Dem angefochtenen Eigentümerbeschluss kann, auch nicht durch Auslegung, nicht entnommen werden, wie die Videoüberwachung des Eingangsbereichs der Wohnanlage technisch gestaltet werden soll. Dies muss aber im Eigentümerbeschluss im Einzelnen geklärt sein (KG FGPrax 2002, 211 f. = NZM 2002, 702). Die Frage der Zulässigkeit und der Grenzen einer Videoüberwachung ist umstritten (vgl. OLG Karlsruhe NZM 2002, 703; KG FGPrax 2002, 211; AG Frankfurt a. 5.n NZM 2003, 68 f.; Bärmann/Pick WEG 9. Aufl. § 15 Rn. 22; Gottschalg, Rechtsprechungsübersicht zum Wohnungseigentumsrecht, FGPrax 2003, 47/51; Drasdo, Literaturübersicht zum Wohnungseigentum, NZM 2003, 704/708). Auch nach Ansicht des Senats dürfte, ohne dass dies hier abschließend geklärt werden muss, die Installation eines Videoüberwachungssystems zulässig sein, durch das Besucher nur von den Wohnungen aus identifiziert werden können, die dem System angeschlossen sind und deren Klingel betätigt wurde. Demgegenüber dürfte eine Videoüberwachung des Hauseingangsbereichs ohne solche technischen Beschränkungen den Grundsätzen ordnungsmäßiger Verwaltung widersprechen. Im Hinblick auf die weitreichenden tatsächlichen Folgen beider Systeme und im Hinblick auf die Rechtsprobleme, die dadurch aufgeworfen werden, muss im Eigentümerbeschluss klar zum Ausdruck gebracht werden, was gewollt ist.
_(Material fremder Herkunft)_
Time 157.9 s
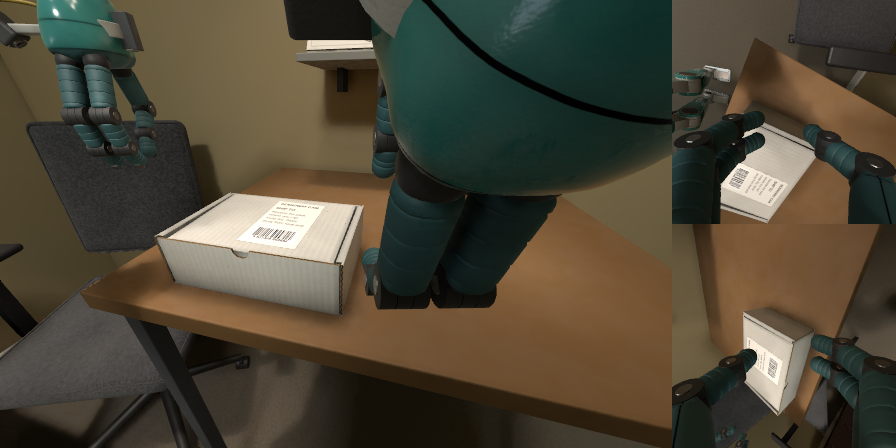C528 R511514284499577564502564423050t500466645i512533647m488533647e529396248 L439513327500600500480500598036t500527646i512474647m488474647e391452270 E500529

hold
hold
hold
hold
Jedenfalls muss im Eigentümerbeschluss auch festgelegt sein (so auch KG FGPrax 2002, 211 f.), dass und wie der Umstand der Beobachtung und der verantwortlichen Stelle erkennbar gemacht wird (vgl. § 6 II BDSG) und wie das erforderliche Löschen der Daten geregelt wird (vgl. § 6 Abs. 5 BDSG). Auch daran fehlt es hier.
3. Die Kostenentscheidung beruht auf § 47 WEG, die Geschäftswertfestsetzung auf § 48 III Satz 1 WEG.